We had a nursing instructor tell us that she did NOT want to hear the word "drug seeker" come out of our mouths as pain is subjective, and we cannot judge someone's pain. When instructor #2 took over the lecture she laughed out loud and told us that she cannot stand the ER pt who is laughing on their phone one minute, and rating their pain an 8-9 the next, and that she absolutely refuses to give these pts 4 of morphine for a "tummy ache" regardless of what is ordered.
If you want my advice, I would consider changing your outlook to ultimately make your life a lot easier. These pts can be total PIA, and I would go bonkers sitting with some of them all day, I commend you. However, they may actually be in physical pain, or maybe it's emotional and the dilaudid helps, or maybe it's psychological and they are convinced they NEED it...no matter the reason, the pain is there, it is real, and they do in fact "need" the dilaudid (or other opiate or maybe benzo for anxiety). When you try to meet people on their level, they know it, and they tend to treat you better. You might even earn their trust, which is what this pt/caregiver relationship is all about. Your shift may change drastically, and that is a beautiful thing!
oh, i would never EVER ever call anyone that or say that "out loud". my job is just to tell the nurse and document etc etc. which is why i posted here, so i wont completely lose my mind! i like sitting, most of the time..but wow.it has to be the most tedious job ever created. and i dont mind the griping about the medication, im talking about those who get almost aggressive about it, as in..throwing stuff, cussing me out, kicking the wall, stuff like that. i can complain with the best of them, i know how to tune it out!
i get what you are saying...but no. these people want to get high. they dont suffer from chronic pain at all. i had one lady faking a seizure. it was cringeworthy, to say the least. anyway, i just had to get it off my chest because 8-12 hours in a room with these people can get very stressful!

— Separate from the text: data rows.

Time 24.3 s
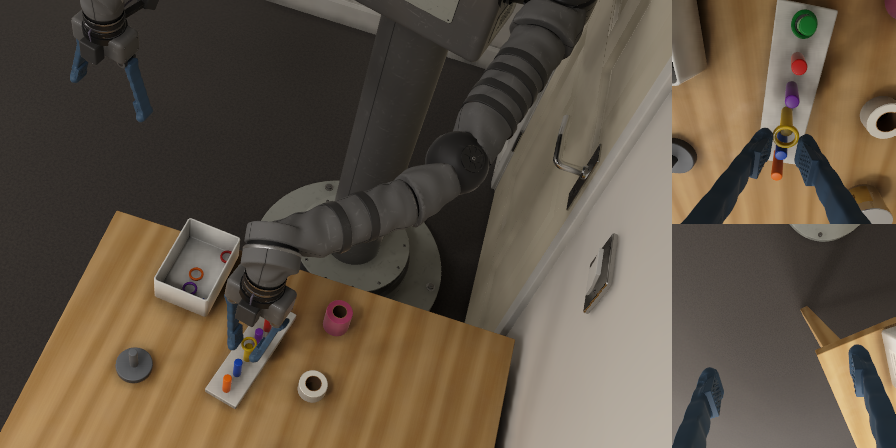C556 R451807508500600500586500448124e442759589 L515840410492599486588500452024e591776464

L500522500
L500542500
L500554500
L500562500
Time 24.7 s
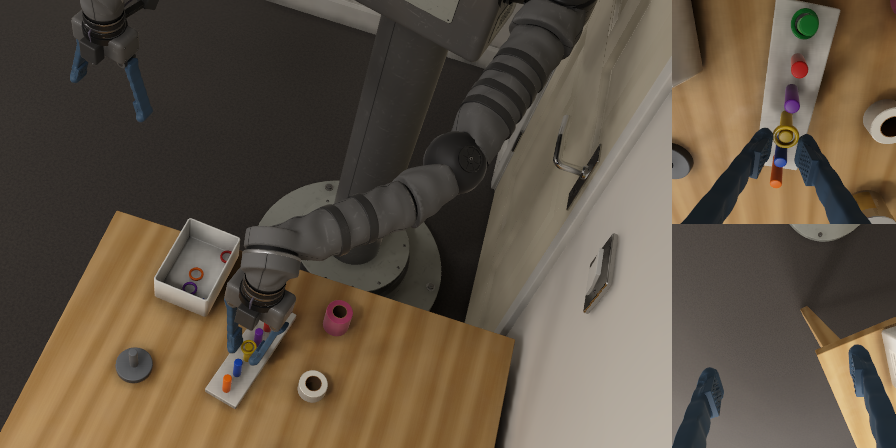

First off all I get your frustration and need to vent. To say that sitting with difficult patients is easy would be a lie. Your employer should be giving you training in how to positively redirect a person in distress. When I worked in drug rehab I saw plenty of faked seizures but we still treated them as seizures non-the-less. The point is this is not about you and you have absolutely no idea if a person is in pain or not! Stop saying they are not in pain. Until you walk even an hour in the shoes of someone who has constant unremitting pain even at a level of 1 or 2 you cannot fully appreciate what it is like. Are there patients out there who abuse the system to get high absolutely but Dilaudid is a very short acting medication with a sharp fall-off in relief as it leaves the system. PS you don't get high from opiates, you get down. If you want to see a real drug addict in action go spend some time on the detox ward of any in-patient drug rehab facility. I actually hope you are never in pain and have to deal with the kind of narrow-minded judge mentalism so many here are spouting. It's a disgrace. Dealing with difficult patients is a part of the job. If you don't like it quit.
I am going to climb off my soapbox now and get something useful done with my day off.
Hppy
you absolutely can get high from certain opiates. you can get high off of cough syrup. at any rate, i thought this was the CNA forum? i was hoping for input from other CNA's or nurses (the nurses also do sitting where i work) who might also have the difficult and sometimes rewarding job of sitting. no need to make my post into something it isnt, for that matter.
Karou
700 Posts
Must be sarcasm. This can't be serious.